Сората и прежде на памяти Генри поднимался с восходом солнца, но сейчас и оно, кажется, только-только собиралось просыпаться. Кимура не спешил поворачиваться к Генри лицом, а когда сделал это, на нем играла вежливая, но совершенно отстраненная улыбка.
– Ничего. Я собираюсь кое-куда съездить, и ты поедешь со мной. Так что одевайся и завтракай. Я буду ждать тебя в холле.
Он собрался выйти, но Макалистер успел схватить его за руку.
– Постой! Куда ты хочешь меня отвезти? И почему так рано?
Сората не пытался вырваться, но и отвечать тоже.
– Аями приберет в комнате, так что об этом не беспокойся.
Генри опешил от резкой смены темы, и Сората воспользовался этим, чтобы освободить запястье.

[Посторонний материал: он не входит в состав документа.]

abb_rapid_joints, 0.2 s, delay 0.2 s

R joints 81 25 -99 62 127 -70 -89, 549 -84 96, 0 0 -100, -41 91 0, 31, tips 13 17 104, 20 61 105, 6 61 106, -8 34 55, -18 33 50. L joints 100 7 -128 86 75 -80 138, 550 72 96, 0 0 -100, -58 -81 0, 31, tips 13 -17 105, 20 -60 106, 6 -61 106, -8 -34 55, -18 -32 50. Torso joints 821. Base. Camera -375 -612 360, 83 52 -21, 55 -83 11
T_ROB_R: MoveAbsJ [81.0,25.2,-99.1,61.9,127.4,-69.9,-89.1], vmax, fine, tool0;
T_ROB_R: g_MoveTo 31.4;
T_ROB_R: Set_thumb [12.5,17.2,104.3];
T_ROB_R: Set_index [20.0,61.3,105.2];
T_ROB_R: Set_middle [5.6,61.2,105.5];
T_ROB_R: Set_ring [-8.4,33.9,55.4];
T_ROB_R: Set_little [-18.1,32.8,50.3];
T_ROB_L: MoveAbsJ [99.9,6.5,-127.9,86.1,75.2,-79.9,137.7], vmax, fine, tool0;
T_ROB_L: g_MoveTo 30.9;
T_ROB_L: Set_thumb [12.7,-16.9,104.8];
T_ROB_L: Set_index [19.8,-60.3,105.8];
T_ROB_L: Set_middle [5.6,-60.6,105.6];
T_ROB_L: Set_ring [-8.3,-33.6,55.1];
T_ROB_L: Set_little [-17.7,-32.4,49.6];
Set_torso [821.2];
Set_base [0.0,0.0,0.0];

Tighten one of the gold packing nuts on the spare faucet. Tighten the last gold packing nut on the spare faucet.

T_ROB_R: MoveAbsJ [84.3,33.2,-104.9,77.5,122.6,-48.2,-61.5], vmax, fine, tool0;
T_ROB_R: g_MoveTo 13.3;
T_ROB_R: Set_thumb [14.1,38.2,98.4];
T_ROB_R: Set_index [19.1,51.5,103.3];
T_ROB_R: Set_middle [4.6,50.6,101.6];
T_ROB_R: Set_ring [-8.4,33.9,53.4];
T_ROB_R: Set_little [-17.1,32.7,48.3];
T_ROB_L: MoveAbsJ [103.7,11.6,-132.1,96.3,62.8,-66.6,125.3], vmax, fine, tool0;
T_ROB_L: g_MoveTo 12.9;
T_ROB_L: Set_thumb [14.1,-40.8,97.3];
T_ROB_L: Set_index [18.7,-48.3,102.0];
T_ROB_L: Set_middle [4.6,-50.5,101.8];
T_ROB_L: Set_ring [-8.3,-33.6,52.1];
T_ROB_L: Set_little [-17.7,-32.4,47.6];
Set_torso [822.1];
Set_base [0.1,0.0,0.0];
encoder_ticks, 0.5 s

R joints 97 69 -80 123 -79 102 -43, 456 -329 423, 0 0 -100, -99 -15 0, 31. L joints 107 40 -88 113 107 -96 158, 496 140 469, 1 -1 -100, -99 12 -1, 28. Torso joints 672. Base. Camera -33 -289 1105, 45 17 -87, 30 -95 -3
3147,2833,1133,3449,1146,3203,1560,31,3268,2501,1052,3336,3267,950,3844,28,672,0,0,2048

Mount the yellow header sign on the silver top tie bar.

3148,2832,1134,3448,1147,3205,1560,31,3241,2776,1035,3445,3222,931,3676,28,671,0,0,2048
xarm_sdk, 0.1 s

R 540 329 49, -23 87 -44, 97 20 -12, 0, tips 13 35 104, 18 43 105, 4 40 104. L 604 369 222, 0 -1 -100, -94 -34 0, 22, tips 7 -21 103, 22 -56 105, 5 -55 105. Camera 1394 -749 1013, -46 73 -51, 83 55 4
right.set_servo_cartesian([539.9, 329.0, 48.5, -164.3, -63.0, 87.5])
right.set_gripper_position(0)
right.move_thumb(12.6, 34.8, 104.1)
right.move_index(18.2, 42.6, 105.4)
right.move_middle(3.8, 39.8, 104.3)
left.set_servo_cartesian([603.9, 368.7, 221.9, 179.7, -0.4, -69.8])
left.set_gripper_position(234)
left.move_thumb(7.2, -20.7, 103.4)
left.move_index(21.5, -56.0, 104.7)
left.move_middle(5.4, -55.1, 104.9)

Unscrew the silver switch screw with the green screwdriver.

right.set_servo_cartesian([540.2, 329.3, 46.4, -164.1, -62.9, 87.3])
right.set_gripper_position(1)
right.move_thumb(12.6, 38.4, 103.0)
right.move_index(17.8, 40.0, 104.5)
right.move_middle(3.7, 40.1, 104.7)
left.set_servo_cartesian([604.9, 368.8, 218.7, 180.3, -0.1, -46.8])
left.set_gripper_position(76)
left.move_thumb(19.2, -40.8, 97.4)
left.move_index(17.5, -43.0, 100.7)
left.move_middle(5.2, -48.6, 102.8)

– Я не попытаюсь сбежать или отвезти тебя в аэропорт, если ты этого боишься, – ровно произнес он, опуская глаза. – Ты помнишь, что я вчера сказал? Если да, то наберись терпения. И поешь, пока не остыло. Я лично готовил, специально для тебя. Все как ты любишь, яичница с беконом, горячие тосты с джемом.
Под конец в его голосе проскользнула хотя бы тень эмоций, и Генри нехотя отступился:
– Хорошо.
Он проводил Кимуру взглядом и раздраженно взъерошил волосы. Ночная тревога снова вернулась, если вообще уходила – может, он ошибся, и опасность исходила именно от сегодняшнего ночного гостя? Подумав, Генри отбросил эту версию. Интуиция молчала, и пока ничто не предвещало беды.
Одежду свою Генри обнаружил отглаженной и аккуратно развешанной в стенном шкафу, а он даже не заметил, кто и когда успел это сделать. Он наскоро позавтракал и покинул японскую половину дома. Сората уже ждал его, как и обещал, и это немного успокоило Макалистера, однако выражение лица Сораты ему совершенно не понравилось.